Eventually, I would meet a friend, and my life would change in unexpected ways. Rediscovering adult female conversation, and camaraderie, seeing Rhiannon learn to parallel play and communicate with other children. In the mornings, I would walk her to preschool and we would make up songs to remember how to spell her name. It was a steep hill from our apartment to the school, and the weight of my burgeoning belly got to be too much, so we began driving Jake to the ferry in the morning, groggy mornings, Jake handsome in his dress shirts, and Rhiannon and I in our pajamas. On one of the days we were able to use the car, we dressed in our nicest clothes, made a plate of peanut chicken and met Jake after his evening commute so the three of us could have a date.
It wasn't until we moved upstate and had Lucas that I got my own car. By then, I had made new friends and found my old friends, and welcomed the gift of my parents back in my every day world. But even then, finances were thin, and most of my days were spent caring for a kindergartener, a toddler and a newborn, with nothing but General Hospital and The Wiggles for company. On the weekends, Jake and I would work from morning until evening gutting our house and rebuilding it, tile by tile, sheetrock panel by sheetrock panel.
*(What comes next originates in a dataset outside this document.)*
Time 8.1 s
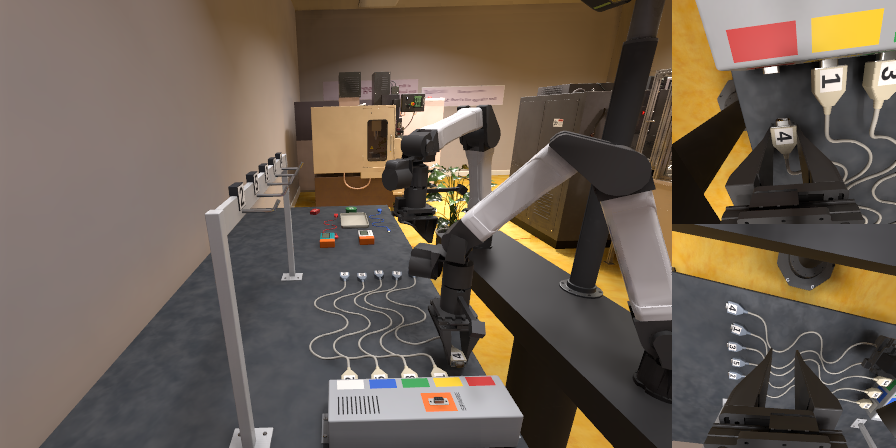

Fifteen years later, the world has had its own blackout in a way. We are all in our houses and apartments, locked and loaded with wanderlust and yearning for normalcy. Some parents lament louder than others- one comment online comparing being home with a child to imprisonment enough to make me shut off the computer. I have found a piece of me in this disorder that was buried in a rubble of time. There is nostalgia and gratitude like a vine winding its way through my consternation. I have joked that all of those years ago, perhaps I was in training. While other 22 year olds were traveling, and experimenting with recreational drugs, and finishing school, I was learning to keep myself company. I was learning that my children can fill my days, and it is my choice whether I relish their company or grow resentful. My circumstances have changed. My house is bigger and my budget is bigger and my kids are bigger, but some things are the same. There are still neighbors drinking beer by their pool while I watch on, and there are still days where the loneliness is where I lay my head at night. Jake is done with school, and is there to cuddle with, though most nights it is he who is falling asleep to my voice and not my kids. But I am so appreciative for this thing we built. Tile by tile, moment by moment, we have come far. We do not need to leave this structure. We are safe at home. This home we built.